Here's an example, 195 kB transferred (528 kB size): https://api.mangadex.org/manga/bbaa17c4-0f36-4bbb-9861-34fc8...
Oof. Half a megabyte of JSON! Ignore the network traffic for a moment, because GZIP does wonders. The real problem is that generating that much JSON is very "heavy" on servers. Lots and lots of small object allocations, which gives the garbage collector a ton of work to do. It's also expensive to decode on the browser for similar reasons.
On my computer, this took a whopping 455ms to transfer, nearly half a second. That results in a noticeable latency hit to the site.

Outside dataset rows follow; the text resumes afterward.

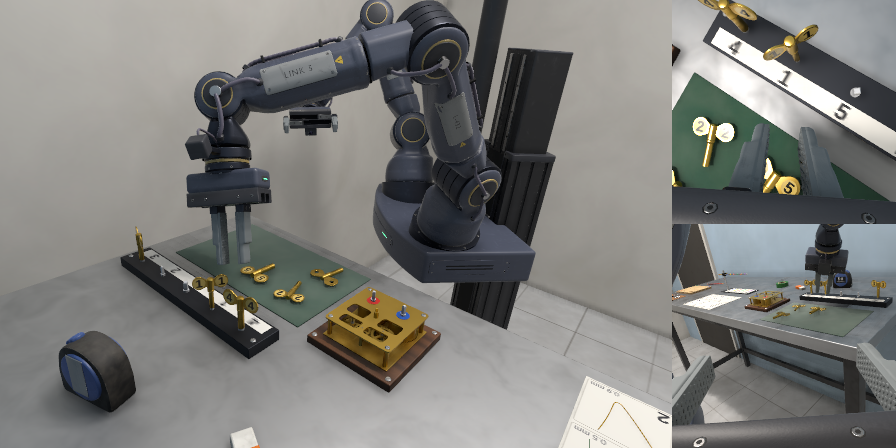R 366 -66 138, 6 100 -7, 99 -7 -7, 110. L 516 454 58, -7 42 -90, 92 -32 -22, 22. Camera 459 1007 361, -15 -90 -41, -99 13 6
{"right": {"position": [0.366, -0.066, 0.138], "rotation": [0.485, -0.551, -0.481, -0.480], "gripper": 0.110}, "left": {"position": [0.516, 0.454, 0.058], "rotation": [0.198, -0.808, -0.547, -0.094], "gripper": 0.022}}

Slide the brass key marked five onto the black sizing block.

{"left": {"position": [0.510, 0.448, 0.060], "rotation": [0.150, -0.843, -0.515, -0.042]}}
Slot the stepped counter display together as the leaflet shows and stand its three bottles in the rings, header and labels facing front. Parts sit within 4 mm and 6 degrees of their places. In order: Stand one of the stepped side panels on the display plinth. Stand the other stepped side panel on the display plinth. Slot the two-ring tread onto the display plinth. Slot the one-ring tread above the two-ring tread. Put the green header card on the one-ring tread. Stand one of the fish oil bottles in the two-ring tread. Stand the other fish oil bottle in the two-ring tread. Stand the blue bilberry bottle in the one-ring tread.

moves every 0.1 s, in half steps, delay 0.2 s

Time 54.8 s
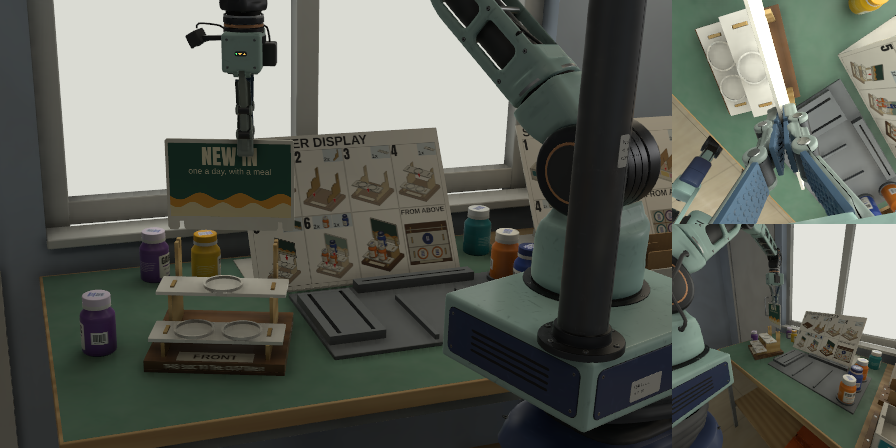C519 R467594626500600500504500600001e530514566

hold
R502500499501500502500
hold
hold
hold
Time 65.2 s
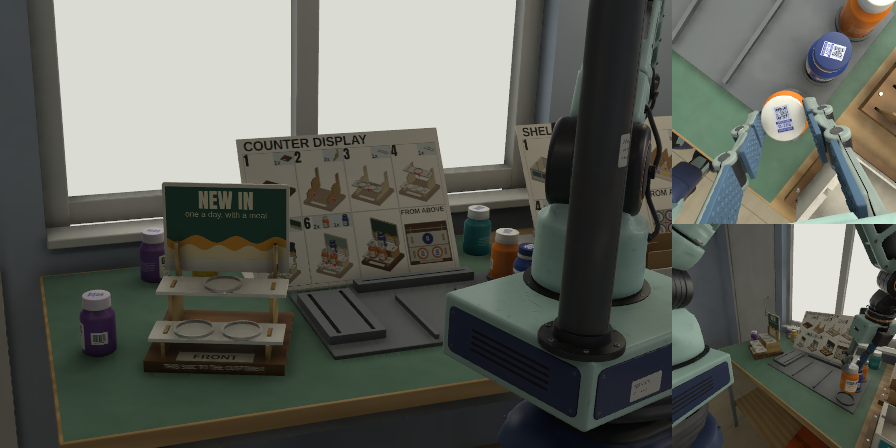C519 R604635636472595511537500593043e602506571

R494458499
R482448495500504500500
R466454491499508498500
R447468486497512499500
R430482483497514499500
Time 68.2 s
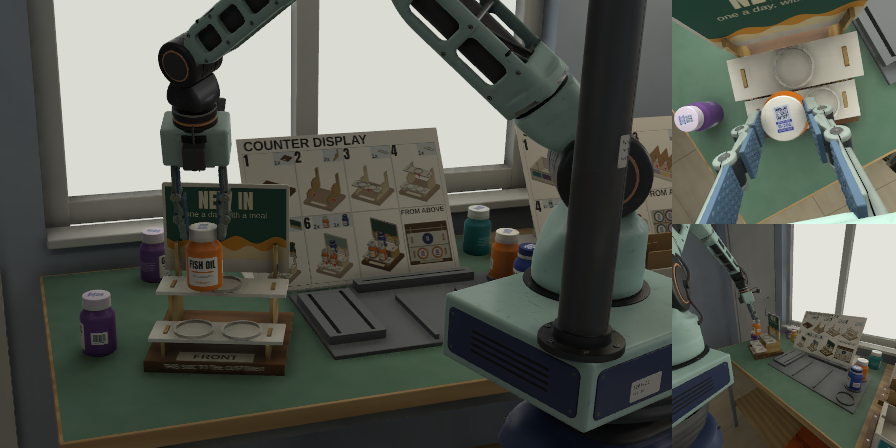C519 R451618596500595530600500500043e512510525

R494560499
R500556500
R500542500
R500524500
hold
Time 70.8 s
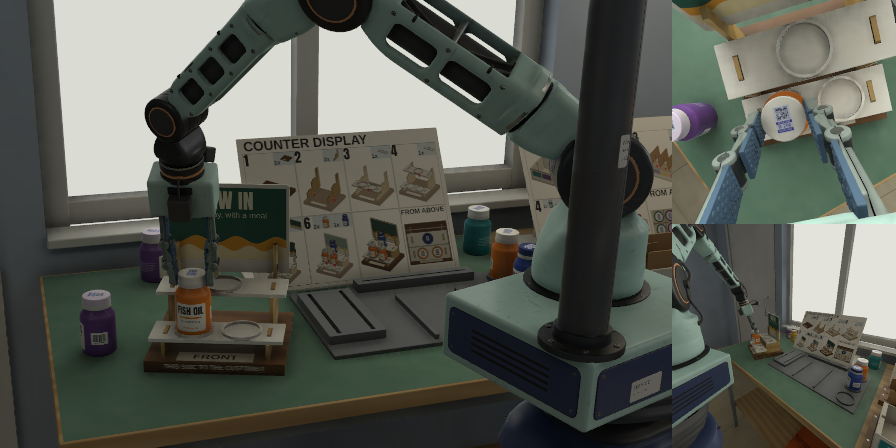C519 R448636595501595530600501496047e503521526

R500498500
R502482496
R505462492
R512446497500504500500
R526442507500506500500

In my consulting gig I always give developers the same advice: "Displaying 1 kilobyte of data should take roughly 1 kilobyte of traffic".
In other words, there's isn't 500 KB of text anywhere on that page! A quick cut & paste shows about 8 KB of user-visible text in the final HTML rendering. That's a 1:60 ratio of content-to-data, which is very poor. I bet that behind the scenes, this took a heck of a lot more back-end network traffic and in-memory processing to generate. Probably tens to hundreds of megabytes of internal traffic, all up.
This is one of the core reasons most sites have difficulty scaling, because for every kilobyte of content output to the screen, they're powering through megabytes or even gigabytes of data behind the scenes.
Can this API query be cut down to match what's displayed on the screen? Can it be cached for all users? Can it be cached precompressed?
Etc...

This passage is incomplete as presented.